I’ve recently started getting into Python programming for social science, and I’m finding it particularly helpful as a way to formalize and organize some of the analytical steps that I previously left undocumented and unreproducible. It’s also very empowering to discover how quickly you can learn to make computers work for you in your analytical work. The natural choice for most researchers in political science and sociology is the R programming language. R is unbeaten when it comes to state-of-the-art statistical calculations, but I think Python is the better choice for me for three main reasons: (1) webscraping, (2) natural language processing, and (3) simplicity and readability.

Python basics

For the benefit of others, I’ve collected some of the packages, guides, and courses here that I’ve found to be especially helpful in getting to grips with Python and what it can do for my analytical work. For learning the basics, I recommend DataCamp and their Data Scientist track. It’s important to keep in mind that Python is a general purpose programming language and it can be used for everything from building websites and games to data analysis. DataCamp focuses on Python for data science, which is why this is my pick. They also employ a great mix of short vidoes and lots of exercises that really works for me.

In terms of tools for actual coding and analysis, I think the Jupyter Notebook IDE provides the best combination of ease-of-use, a great environment for exploratory data analysis, literate programming (which is really wonderful for non-computer-science trained people like myself), and shareability.

Natural language processing

There are a ton of resources for doing natural language processing (NLP) in Python, especially thanks to the Natural Language Toolkit (NLTK), which has been in development since 2001. For getting text from the web, the Requests and BeautifulSoup packages are beyond compare. I’m also looking forward to getting into Gensim and SpaCy for topic modeling and other text analysis tasks. NLP in Python has really benefited from what seems like a growing adoption of the language within history and the humanities.
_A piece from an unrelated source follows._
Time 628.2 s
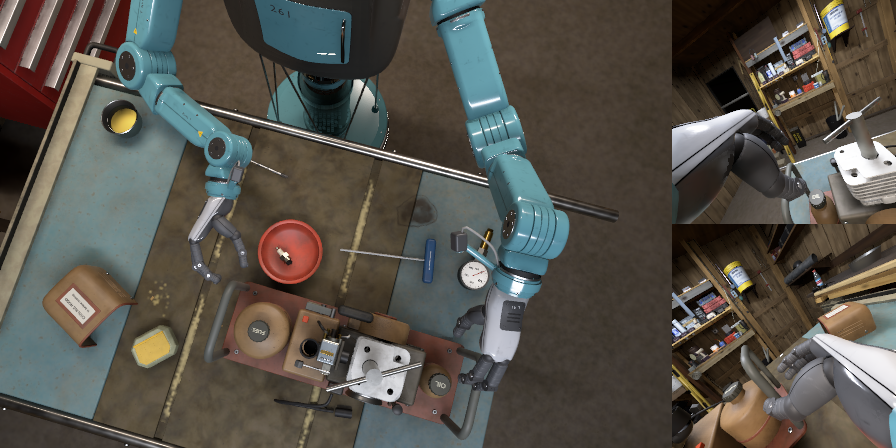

There are some really great guides available at the Programming Historian, as well as Folgert Karsdorp’s interactive course written in Jupyter Notebooks.

Network analysis

The NetworkX package is the go-to network analysis package in Python it seems. It’s very easy to use, quite powerful, and under rapid development. NetworkX prioritizes graph manipulation and analysis instead of visualization. DataCamp has two good courses on Network analysis in Python by Eric Ma, who is also the maintainer of the nxviz package for rational network visualizations, such as arc, hive, and circos plots. For other visualizations, I think NetworkX integrates very well with matplotlib, as well as supporting exports to Gephi.

Written on November 14, 2017